Le consommateur connaît souvent bien les variétés de pommes, mais semble ignorer qu’il y en existe de nombreuses en pêches…
La saison est trop courte pour cela ! Sur un mois ou deux, on n’a pas le temps de repérer les différentes variétés, plus de 20 en tout, et leur typicité gustative. Ce qu’il est intéressant de savoir, c’est que les variétés de pêches que l’on trouve en France sont majoritairement américaines, séduisantes par leur coloration, leur fermeté et leur rendement, mais peu adaptées à nos climats. Ces variétés peuvent facilement être cultivées avec l’aide de la chimie, mais en bio, elles sont trop sensibles aux maladies. C’est pour cela qu’il est préférable de retrouver des variétés françaises. On étale notre production en fonction de la saison avec une quinzaine de variétés en jaunes, une quinzaine en blanches afin d’éviter les ruptures… Un véritable casse-tête !

La récolte ?
On ne peut pas se permettre de tout cueillir en une ou deux fois et d’entasser dans des caisses, comme cela se fait généralement. En bio, on cueille à maturité et on place directement le fruit dans des plateaux à rang, pour le respecter. Au total, on effectue de 4 à 8 passages sur un même arbre !

On a évoqué les traitements. Deux mots sur le travail manuel, en amont ?
Tailler les arbres, l’hiver. Étaler une fumure équilibrée à base de compost, quand d’autres se contentent d’un engrais NPK**… Se méfier du gel sur les tout jeunes fruits, en avril : lorsqu’il y a une menace, on installe des centaines de grosses bougies la nuit dans les vergers, histoire de gagner les 3 ou 4 degrés qui éviteront de perdre la récolte. On contrôle l’enherbement mécaniquement, ce qui est autrement plus difficile que de désherber chimiquement. Il faut du temps et du matériel, lequel s’use beaucoup et nécessite de nombreuses réparations qui ajoutent à la difficulté de produire en bio. « Éclaircir » les arbres, pour ne pas qu’ils portent trop de fruits : 500 au maximum pour un pêcher. Irriguer, juste ce qu’il faut… Le maître mot, c’est vraiment l’équibre. Il implique beaucoup de travail, mais au bout du compte, c’est une sacrée satisfaction : le bonheur de cultiver, d’élever, de mettre sur la table des produits bons et sains…

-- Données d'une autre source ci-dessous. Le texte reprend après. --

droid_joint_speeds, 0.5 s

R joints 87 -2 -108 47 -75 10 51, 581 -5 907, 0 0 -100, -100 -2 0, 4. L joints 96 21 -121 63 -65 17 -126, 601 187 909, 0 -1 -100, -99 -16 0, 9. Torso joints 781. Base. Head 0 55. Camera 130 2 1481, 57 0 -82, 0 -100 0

**NPK: azote, phosphore, potasse.

Des projets, Robert ?
Je m’intéresse à la bio-dynamie depuis quelques années. Une technique que je perçois un peu comme l’homéopathie : suivant les configurations astrales on utilise des préparations qui contiennent plus des « images » que des substances, mais ça marche… Et puis dans six mois, je passerai le relais à mon fils Jocelyn, puisque ce sera l’heure de la retraite !

Si tu avais à retenir un livre, un disque, un tableau ?
Pour le tableau, je n’ai pas de réponse. Le livre traiterait de la bio-dynamie, mon centre d’intérêt du moment. Question musique, ce serait un disque de danse : j’aime danser, valses, rock… mais peut-être encore plus le tango, les rythmes latinos…

JM

La rotation des cultures : y compris pour les fruits !

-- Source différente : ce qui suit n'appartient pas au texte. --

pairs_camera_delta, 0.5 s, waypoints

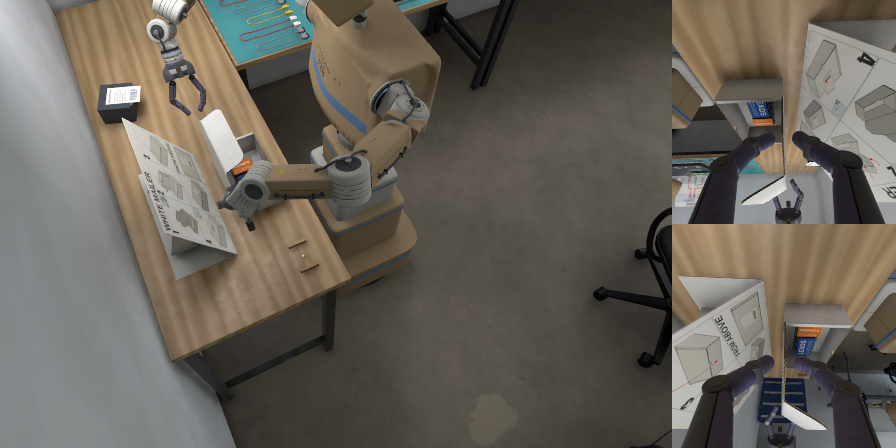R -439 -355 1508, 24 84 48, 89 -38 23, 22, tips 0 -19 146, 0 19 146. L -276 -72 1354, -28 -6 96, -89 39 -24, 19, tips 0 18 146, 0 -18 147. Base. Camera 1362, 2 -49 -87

La rotation annuelle des cultures est un des grands principes de l’agriculture bio : on produit pendant trois ans en variant chaque année les cultures, puis la terre se repose un an.
Même principe lorsque Robert Carle arrache des arbres en fin de vie : il replante souvent du blé.
Et vice versa. Le sol est alors extrêmement favorable.

Vous connaissez trois variétés de pommes ? Cinq… Dix !! Douze ??? Bravo !!!!! Mais pouvez-vous citer au moins une variété de pêche ?
Voici les quinze variétés de pêches blanches que Robert cultive successivement du 10 juin au 20 août : Manon, Robin, Bienvenue, Hermione, Maria Bianca, Caprice, White Lady, Mireille, Aline, Bénédicte, Mikeline, Glénna, Snowking.

A noter :
– La pêche de Chine (variété Saturne) sera disponible du 10 au 20 juillet environ. Variété incomparable par sa forme plate et sa qualité gustative. Originale et plaisante !
– La pêche de vigne est une variété à faible rendement, de petit calibre. Son goût et sa tenue à la cuisson en font un fruit idéal pour les confitures.